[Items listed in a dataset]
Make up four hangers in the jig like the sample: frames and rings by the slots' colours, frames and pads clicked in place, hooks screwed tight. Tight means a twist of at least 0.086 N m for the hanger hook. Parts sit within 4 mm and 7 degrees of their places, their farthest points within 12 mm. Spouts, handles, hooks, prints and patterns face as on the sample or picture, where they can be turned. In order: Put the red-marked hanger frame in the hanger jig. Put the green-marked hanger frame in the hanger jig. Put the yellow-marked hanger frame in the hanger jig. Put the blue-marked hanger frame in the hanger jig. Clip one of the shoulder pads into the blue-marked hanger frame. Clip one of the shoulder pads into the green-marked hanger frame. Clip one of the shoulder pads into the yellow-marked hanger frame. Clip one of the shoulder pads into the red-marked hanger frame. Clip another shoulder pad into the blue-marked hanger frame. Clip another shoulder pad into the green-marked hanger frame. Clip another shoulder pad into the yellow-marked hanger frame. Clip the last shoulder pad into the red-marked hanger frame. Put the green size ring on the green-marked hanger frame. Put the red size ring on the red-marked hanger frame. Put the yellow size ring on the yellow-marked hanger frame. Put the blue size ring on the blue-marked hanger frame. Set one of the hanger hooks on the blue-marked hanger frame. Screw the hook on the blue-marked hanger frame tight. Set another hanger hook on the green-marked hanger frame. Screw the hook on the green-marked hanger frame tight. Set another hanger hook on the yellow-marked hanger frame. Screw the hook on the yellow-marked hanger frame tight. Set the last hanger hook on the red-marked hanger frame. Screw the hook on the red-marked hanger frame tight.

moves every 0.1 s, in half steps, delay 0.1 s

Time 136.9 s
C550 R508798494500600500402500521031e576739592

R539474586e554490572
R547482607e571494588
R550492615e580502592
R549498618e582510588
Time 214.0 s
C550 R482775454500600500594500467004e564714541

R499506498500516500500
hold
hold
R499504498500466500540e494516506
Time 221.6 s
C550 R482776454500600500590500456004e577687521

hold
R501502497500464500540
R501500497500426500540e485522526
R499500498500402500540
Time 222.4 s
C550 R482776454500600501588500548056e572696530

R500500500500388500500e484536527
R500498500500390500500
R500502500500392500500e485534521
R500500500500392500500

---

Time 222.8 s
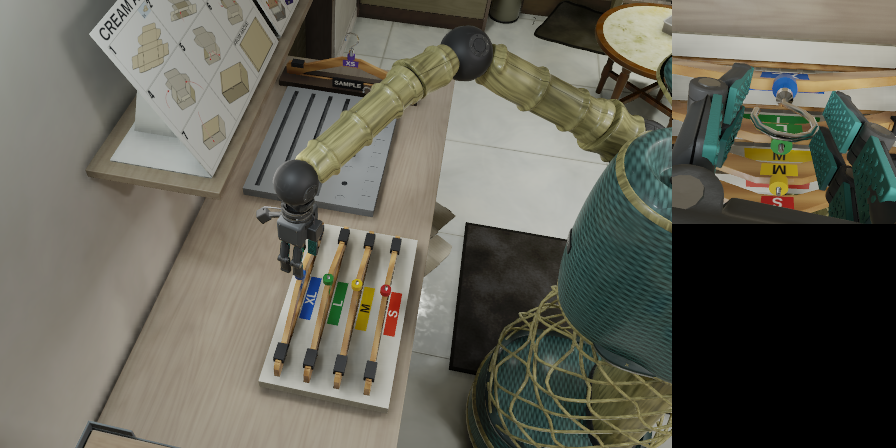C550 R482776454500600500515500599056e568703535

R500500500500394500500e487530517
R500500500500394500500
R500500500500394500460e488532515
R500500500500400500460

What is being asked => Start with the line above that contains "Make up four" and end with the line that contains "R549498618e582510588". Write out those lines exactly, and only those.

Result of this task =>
Make up four hangers in the jig like the sample: frames and rings by the slots' colours, frames and pads clicked in place, hooks screwed tight. Tight means a twist of at least 0.086 N m for the hanger hook. Parts sit within 4 mm and 7 degrees of their places, their farthest points within 12 mm. Spouts, handles, hooks, prints and patterns face as on the sample or picture, where they can be turned. In order: Put the red-marked hanger frame in the hanger jig. Put the green-marked hanger frame in the hanger jig. Put the yellow-marked hanger frame in the hanger jig. Put the blue-marked hanger frame in the hanger jig. Clip one of the shoulder pads into the blue-marked hanger frame. Clip one of the shoulder pads into the green-marked hanger frame. Clip one of the shoulder pads into the yellow-marked hanger frame. Clip one of the shoulder pads into the red-marked hanger frame. Clip another shoulder pad into the blue-marked hanger frame. Clip another shoulder pad into the green-marked hanger frame. Clip another shoulder pad into the yellow-marked hanger frame. Clip the last shoulder pad into the red-marked hanger frame. Put the green size ring on the green-marked hanger frame. Put the red size ring on the red-marked hanger frame. Put the yellow size ring on the yellow-marked hanger frame. Put the blue size ring on the blue-marked hanger frame. Set one of the hanger hooks on the blue-marked hanger frame. Screw the hook on the blue-marked hanger frame tight. Set another hanger hook on the green-marked hanger frame. Screw the hook on the green-marked hanger frame tight. Set another hanger hook on the yellow-marked hanger frame. Screw the hook on the yellow-marked hanger frame tight. Set the last hanger hook on the red-marked hanger frame. Screw the hook on the red-marked hanger frame tight.

moves every 0.1 s, in half steps, delay 0.1 s

Time 136.9 s
C550 R508798494500600500402500521031e576739592

R539474586e554490572
R547482607e571494588
R550492615e580502592
R549498618e582510588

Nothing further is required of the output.